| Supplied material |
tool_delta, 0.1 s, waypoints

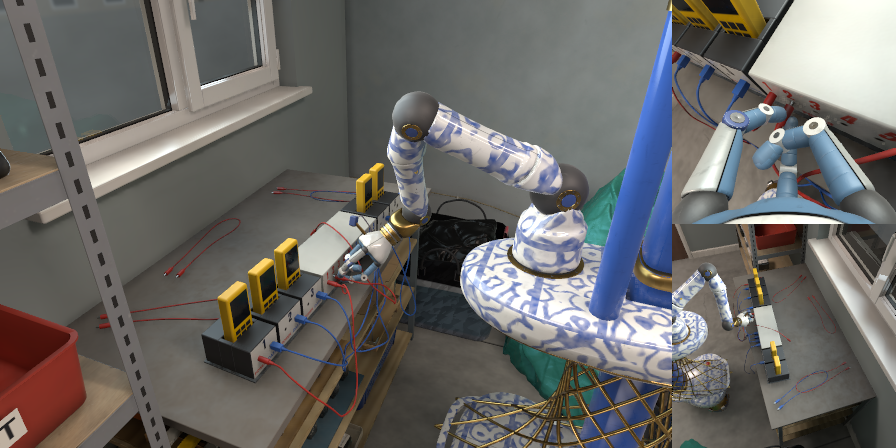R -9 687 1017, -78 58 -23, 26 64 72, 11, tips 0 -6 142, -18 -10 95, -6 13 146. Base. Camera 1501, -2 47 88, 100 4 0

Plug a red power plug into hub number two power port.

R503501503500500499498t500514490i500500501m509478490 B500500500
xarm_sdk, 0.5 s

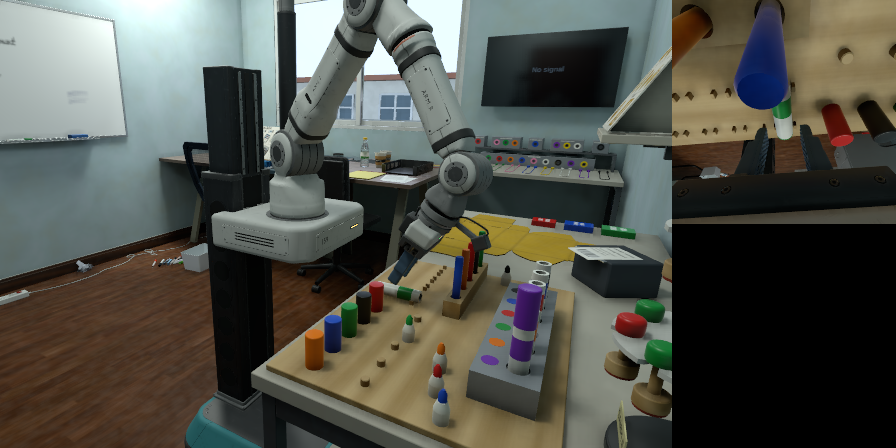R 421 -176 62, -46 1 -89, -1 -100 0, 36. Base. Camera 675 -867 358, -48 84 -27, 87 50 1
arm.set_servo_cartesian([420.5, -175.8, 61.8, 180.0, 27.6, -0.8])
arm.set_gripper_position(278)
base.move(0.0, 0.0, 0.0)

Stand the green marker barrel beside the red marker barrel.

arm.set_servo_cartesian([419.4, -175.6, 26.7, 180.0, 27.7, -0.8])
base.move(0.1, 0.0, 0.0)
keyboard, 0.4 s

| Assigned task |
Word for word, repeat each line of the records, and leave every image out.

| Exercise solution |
tool_delta, 0.1 s, waypoints

R -9 687 1017, -78 58 -23, 26 64 72, 11, tips 0 -6 142, -18 -10 95, -6 13 146. Base. Camera 1501, -2 47 88, 100 4 0

Plug a red power plug into hub number two power port.

R503501503500500499498t500514490i500500501m509478490 B500500500
xarm_sdk, 0.5 s

R 421 -176 62, -46 1 -89, -1 -100 0, 36. Base. Camera 675 -867 358, -48 84 -27, 87 50 1
arm.set_servo_cartesian([420.5, -175.8, 61.8, 180.0, 27.6, -0.8])
arm.set_gripper_position(278)
base.move(0.0, 0.0, 0.0)

Stand the green marker barrel beside the red marker barrel.

arm.set_servo_cartesian([419.4, -175.6, 26.7, 180.0, 27.7, -0.8])
base.move(0.1, 0.0, 0.0)
keyboard, 0.4 s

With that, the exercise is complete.